Frank ran a hand through his greasy hair and stifled a belch. "You mean a table game? We got one called Fetish Monopoly. Is that it?"
"No," said the young man. "It's called Fucky-Fucky, Sucky-Sucky."
Frank's eyebrows leaped up. "Hey, that sounds like a good one! I wish we did have it, but honestly I've never even heard of it." He turned to me. "You guys carry anything like that?"
I shrugged. "Sorry. We specialize in creams and apparatus." You swine, I almost added. But who was I kidding. I was holding myself above a dirty-book store manager and a young couple in rut when I had in my hand a sample case that would have delighted a Parisian pimp. It was time to get out of the business.

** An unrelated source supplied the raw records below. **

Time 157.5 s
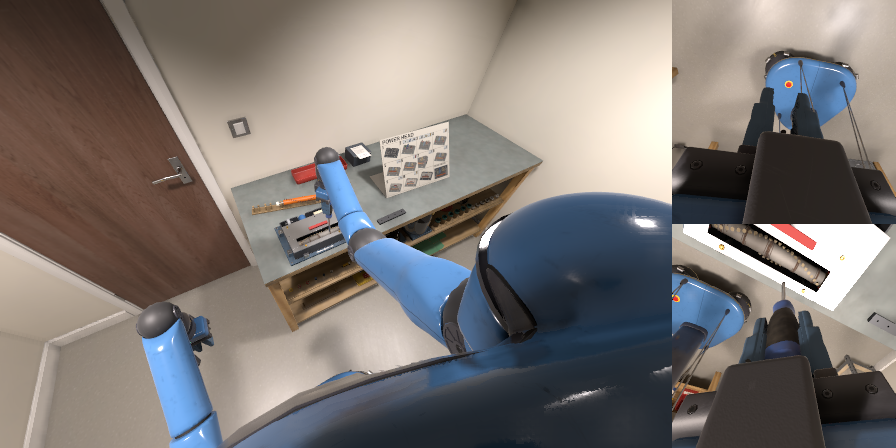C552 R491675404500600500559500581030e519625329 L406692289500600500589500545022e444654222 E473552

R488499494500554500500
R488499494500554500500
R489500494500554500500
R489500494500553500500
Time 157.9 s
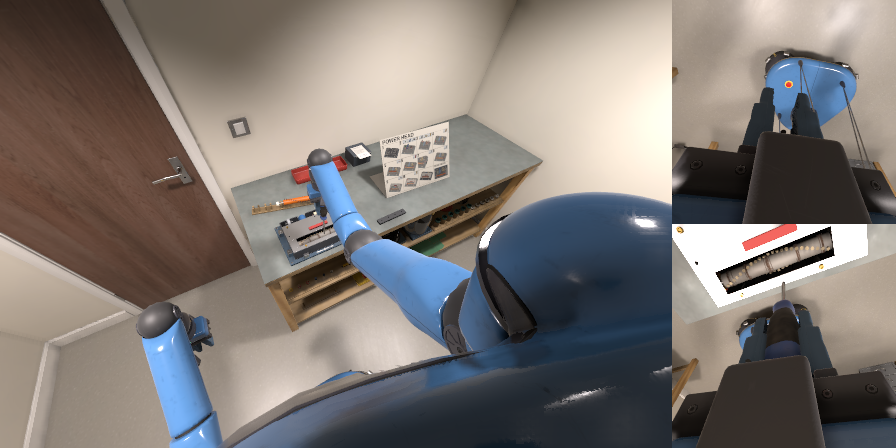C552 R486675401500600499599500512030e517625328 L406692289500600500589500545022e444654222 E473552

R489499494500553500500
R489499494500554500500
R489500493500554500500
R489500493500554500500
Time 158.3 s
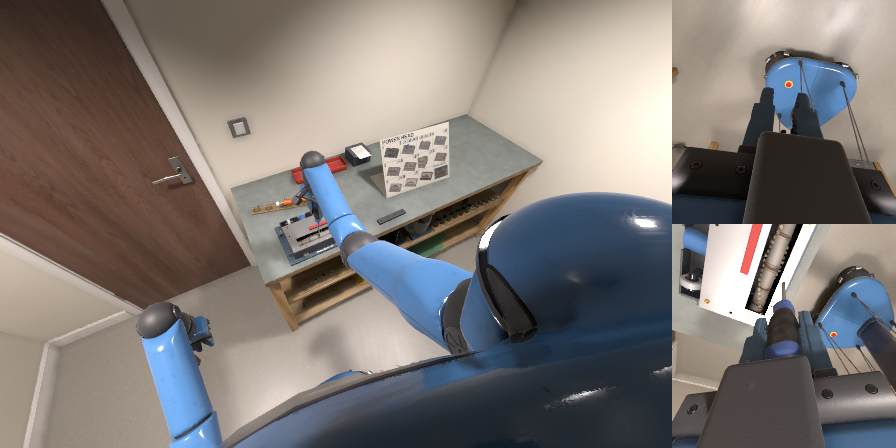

That night I wrote an eloquent letter of resignation, a wasted effort, of course, but I was young and infatuated with style. In the morning I drove to the office and gave the letter to Jack Tanner. He read it while standing next to the hissing coffee machine. I think he stopped after the first sentence—"I can no longer toil as a purveyor of filth, and so resign from this foul endeavor, effective immediately"—and skimmed the rest, two long paragraphs of snooty moralizing. "Leave your samples," he said, dropping the letter on the table. In the outer office I gave my sample case to our secretary, who received it indifferently.
As a memento I kept a set of ben-wa balls I had earlier pilfered from the supply cabinet. Years later I offered them to my first wife as a jokey birthday present, and she threw them away in disgust.